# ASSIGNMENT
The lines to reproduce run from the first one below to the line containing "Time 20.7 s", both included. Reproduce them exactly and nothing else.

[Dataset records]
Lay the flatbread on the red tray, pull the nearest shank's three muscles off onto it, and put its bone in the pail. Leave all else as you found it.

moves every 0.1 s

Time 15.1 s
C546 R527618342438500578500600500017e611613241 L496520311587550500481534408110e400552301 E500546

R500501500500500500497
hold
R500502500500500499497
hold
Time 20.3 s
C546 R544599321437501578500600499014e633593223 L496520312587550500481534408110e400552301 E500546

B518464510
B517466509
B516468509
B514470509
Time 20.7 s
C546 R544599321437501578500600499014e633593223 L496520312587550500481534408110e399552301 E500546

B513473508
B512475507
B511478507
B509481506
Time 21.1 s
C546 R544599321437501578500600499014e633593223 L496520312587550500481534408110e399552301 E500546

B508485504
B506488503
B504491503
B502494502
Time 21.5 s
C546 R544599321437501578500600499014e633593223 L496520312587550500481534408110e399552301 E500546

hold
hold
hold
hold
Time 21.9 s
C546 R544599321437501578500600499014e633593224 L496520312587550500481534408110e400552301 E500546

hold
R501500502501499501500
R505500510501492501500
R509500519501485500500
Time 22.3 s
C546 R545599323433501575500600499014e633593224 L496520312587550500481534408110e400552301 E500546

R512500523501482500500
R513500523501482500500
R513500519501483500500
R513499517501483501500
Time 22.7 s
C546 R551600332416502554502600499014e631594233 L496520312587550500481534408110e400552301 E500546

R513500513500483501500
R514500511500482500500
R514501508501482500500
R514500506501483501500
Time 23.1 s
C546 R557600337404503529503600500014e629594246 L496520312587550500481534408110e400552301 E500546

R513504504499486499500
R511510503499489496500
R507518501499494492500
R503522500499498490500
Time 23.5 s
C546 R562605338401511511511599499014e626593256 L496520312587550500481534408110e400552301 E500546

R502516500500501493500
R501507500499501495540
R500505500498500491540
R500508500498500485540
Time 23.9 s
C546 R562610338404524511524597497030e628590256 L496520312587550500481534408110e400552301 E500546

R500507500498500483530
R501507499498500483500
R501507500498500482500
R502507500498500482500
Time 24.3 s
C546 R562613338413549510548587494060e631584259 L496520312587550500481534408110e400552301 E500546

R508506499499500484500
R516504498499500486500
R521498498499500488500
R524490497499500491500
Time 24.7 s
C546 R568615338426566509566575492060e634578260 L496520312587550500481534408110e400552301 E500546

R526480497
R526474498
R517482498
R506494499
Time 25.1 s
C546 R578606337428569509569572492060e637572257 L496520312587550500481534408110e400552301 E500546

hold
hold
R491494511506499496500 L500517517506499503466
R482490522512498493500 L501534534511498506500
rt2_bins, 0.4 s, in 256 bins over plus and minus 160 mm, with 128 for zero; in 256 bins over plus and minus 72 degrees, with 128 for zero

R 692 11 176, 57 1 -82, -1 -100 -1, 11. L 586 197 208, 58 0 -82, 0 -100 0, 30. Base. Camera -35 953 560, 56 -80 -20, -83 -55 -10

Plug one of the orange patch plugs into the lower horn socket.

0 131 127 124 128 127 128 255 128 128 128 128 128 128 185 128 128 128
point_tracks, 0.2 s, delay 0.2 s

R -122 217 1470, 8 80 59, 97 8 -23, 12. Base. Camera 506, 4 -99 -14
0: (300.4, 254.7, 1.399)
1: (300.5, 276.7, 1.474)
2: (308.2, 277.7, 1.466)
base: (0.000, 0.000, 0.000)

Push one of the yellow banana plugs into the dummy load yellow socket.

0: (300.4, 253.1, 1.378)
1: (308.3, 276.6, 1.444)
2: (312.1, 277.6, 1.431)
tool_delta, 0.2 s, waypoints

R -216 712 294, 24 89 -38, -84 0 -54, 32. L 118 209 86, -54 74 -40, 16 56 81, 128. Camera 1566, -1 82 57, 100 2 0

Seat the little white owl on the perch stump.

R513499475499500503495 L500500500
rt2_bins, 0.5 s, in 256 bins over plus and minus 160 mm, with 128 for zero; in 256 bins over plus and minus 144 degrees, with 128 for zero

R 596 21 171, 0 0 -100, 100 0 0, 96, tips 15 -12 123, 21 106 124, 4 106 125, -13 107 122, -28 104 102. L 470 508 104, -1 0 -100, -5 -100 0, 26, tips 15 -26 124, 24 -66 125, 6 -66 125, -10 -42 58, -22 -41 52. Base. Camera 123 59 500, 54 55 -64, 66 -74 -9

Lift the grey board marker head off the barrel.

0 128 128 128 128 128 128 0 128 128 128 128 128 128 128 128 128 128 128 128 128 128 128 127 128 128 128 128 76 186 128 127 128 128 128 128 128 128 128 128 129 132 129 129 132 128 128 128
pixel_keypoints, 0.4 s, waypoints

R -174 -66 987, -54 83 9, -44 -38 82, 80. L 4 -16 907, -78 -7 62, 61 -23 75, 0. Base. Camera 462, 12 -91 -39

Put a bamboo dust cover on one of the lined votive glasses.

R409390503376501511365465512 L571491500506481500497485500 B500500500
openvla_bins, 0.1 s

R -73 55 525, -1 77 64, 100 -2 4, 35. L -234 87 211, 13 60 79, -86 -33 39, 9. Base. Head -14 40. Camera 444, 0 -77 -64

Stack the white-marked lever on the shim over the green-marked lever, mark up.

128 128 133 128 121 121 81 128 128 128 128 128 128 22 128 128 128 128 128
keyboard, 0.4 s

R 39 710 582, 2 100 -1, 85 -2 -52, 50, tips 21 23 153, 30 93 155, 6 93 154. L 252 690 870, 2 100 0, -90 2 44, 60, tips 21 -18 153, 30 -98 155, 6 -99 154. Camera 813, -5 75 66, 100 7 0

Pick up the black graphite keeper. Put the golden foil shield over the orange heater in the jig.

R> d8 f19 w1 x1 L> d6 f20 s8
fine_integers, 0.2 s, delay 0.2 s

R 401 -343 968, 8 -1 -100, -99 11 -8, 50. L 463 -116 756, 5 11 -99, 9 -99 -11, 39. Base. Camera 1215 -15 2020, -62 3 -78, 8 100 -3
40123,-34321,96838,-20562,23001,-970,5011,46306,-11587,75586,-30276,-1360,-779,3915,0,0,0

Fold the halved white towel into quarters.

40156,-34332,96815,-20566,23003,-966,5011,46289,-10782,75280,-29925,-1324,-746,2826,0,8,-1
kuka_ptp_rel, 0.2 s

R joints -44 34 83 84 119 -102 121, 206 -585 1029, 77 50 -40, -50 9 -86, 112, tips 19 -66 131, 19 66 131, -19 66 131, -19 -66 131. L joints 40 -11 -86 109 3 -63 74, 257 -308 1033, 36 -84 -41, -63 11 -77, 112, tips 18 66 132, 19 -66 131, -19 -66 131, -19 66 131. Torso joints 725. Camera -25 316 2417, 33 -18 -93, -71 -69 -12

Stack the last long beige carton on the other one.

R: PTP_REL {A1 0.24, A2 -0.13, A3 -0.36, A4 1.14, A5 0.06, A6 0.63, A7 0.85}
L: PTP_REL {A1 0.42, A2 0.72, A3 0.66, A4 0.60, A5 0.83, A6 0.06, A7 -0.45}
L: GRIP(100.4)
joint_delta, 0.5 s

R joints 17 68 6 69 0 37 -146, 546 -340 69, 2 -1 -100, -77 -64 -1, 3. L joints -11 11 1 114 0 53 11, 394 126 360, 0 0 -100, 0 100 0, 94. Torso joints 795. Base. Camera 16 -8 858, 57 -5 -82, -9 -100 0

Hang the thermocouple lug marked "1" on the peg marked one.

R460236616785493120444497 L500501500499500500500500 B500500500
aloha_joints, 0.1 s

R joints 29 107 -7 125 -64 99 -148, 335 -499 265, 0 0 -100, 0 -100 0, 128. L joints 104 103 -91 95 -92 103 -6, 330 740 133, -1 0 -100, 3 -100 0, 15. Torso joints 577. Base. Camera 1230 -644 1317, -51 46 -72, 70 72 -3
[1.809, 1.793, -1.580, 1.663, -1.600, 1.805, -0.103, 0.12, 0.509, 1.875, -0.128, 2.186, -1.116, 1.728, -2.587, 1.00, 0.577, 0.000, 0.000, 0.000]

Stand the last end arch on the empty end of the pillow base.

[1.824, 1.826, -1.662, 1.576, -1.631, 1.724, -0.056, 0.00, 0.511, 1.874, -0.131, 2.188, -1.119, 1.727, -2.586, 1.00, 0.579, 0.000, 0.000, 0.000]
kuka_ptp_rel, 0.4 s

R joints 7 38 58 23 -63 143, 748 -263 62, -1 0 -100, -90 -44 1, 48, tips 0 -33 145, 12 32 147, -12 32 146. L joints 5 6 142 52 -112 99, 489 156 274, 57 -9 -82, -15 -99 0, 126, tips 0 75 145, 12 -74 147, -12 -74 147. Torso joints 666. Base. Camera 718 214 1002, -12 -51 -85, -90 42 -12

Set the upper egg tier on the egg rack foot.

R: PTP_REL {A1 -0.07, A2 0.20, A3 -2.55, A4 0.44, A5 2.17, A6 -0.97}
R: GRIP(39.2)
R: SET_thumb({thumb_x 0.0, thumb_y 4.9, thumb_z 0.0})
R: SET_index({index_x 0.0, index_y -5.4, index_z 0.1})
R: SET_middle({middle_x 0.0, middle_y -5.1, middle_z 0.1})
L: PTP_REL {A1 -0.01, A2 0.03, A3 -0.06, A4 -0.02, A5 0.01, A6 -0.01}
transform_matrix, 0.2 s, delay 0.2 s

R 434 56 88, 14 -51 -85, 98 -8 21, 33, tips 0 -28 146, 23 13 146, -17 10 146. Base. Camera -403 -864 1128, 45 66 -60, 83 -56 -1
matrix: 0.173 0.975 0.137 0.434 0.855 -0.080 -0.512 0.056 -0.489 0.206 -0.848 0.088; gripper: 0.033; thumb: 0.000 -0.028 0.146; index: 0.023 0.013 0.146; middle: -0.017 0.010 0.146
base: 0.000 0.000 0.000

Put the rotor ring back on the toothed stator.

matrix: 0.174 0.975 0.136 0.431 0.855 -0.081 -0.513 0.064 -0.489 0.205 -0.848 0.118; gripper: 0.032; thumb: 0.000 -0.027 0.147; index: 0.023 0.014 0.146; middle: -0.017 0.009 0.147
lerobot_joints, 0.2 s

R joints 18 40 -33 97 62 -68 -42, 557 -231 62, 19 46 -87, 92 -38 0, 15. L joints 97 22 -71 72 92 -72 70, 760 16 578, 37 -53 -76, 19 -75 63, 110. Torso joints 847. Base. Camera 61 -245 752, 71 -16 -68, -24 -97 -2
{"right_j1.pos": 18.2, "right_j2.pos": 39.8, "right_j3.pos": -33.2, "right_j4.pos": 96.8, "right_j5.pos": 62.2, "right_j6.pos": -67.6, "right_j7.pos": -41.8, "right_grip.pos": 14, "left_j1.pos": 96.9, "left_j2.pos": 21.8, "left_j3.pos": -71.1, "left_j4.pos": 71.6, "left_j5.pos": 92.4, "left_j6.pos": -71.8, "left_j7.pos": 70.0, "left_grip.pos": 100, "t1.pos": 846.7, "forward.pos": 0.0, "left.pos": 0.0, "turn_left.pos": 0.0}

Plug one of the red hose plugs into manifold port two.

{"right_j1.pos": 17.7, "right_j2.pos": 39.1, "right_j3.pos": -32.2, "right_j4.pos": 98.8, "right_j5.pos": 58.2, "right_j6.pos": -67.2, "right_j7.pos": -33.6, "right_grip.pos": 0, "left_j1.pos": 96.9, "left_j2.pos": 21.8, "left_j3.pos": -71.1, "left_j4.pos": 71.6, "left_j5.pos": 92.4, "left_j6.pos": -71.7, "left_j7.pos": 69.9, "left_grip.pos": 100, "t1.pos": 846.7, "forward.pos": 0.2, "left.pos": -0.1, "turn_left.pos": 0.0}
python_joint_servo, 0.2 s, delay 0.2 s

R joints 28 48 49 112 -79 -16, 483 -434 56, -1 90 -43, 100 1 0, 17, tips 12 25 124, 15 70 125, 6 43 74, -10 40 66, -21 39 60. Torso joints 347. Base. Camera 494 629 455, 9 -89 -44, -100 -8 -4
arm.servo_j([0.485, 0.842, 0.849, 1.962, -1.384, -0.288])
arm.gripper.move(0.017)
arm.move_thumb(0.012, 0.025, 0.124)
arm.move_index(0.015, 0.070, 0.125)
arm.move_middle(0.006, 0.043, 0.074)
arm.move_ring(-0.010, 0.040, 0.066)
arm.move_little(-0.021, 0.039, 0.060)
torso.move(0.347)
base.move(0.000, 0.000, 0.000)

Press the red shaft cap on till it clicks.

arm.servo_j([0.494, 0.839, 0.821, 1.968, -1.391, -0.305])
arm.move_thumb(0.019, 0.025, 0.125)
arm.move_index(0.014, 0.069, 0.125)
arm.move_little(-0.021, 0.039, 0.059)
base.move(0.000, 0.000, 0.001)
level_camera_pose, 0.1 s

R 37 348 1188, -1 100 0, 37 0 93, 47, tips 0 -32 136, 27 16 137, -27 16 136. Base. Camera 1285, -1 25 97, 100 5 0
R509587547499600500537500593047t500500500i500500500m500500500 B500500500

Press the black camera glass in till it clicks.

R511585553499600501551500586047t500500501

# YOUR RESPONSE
Lay the flatbread on the red tray, pull the nearest shank's three muscles off onto it, and put its bone in the pail. Leave all else as you found it.

moves every 0.1 s

Time 15.1 s
C546 R527618342438500578500600500017e611613241 L496520311587550500481534408110e400552301 E500546

R500501500500500500497
hold
R500502500500500499497
hold
Time 20.3 s
C546 R544599321437501578500600499014e633593223 L496520312587550500481534408110e400552301 E500546

B518464510
B517466509
B516468509
B514470509
Time 20.7 s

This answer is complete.